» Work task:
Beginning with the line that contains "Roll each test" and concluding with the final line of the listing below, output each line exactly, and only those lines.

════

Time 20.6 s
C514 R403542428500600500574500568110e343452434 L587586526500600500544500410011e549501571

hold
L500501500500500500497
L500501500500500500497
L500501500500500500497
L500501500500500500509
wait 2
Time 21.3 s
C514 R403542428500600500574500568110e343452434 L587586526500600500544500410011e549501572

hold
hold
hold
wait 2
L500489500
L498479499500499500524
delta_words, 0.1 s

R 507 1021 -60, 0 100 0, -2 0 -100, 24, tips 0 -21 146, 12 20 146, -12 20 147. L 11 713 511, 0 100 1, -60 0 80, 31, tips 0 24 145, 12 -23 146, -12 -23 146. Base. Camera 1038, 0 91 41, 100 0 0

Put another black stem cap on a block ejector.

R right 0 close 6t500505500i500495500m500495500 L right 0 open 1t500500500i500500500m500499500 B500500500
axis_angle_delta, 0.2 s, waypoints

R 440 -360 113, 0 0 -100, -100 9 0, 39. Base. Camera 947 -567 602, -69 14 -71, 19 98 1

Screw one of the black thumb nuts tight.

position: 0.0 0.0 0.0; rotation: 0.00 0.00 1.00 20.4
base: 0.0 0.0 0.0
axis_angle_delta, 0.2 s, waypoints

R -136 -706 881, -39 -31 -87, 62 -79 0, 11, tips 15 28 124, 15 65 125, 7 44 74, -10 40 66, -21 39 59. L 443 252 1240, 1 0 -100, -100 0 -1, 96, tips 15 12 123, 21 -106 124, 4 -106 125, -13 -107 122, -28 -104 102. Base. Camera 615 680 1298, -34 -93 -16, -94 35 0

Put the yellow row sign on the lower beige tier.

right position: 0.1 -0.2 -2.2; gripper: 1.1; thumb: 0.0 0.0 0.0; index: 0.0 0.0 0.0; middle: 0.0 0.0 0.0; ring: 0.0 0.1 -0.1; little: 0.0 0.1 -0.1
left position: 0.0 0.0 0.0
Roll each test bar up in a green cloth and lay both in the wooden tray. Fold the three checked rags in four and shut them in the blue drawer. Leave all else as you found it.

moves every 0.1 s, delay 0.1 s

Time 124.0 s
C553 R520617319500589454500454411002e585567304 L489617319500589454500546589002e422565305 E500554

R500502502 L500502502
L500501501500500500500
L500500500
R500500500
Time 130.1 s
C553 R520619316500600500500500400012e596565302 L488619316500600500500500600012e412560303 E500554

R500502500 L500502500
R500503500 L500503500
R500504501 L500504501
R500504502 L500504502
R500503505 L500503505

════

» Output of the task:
Roll each test bar up in a green cloth and lay both in the wooden tray. Fold the three checked rags in four and shut them in the blue drawer. Leave all else as you found it.

moves every 0.1 s, delay 0.1 s

Time 124.0 s
C553 R520617319500589454500454411002e585567304 L489617319500589454500546589002e422565305 E500554

R500502502 L500502502
L500501501500500500500
L500500500
R500500500
Time 130.1 s
C553 R520619316500600500500500400012e596565302 L488619316500600500500500600012e412560303 E500554

R500502500 L500502500
R500503500 L500503500
R500504501 L500504501
R500504502 L500504502
R500503505 L500503505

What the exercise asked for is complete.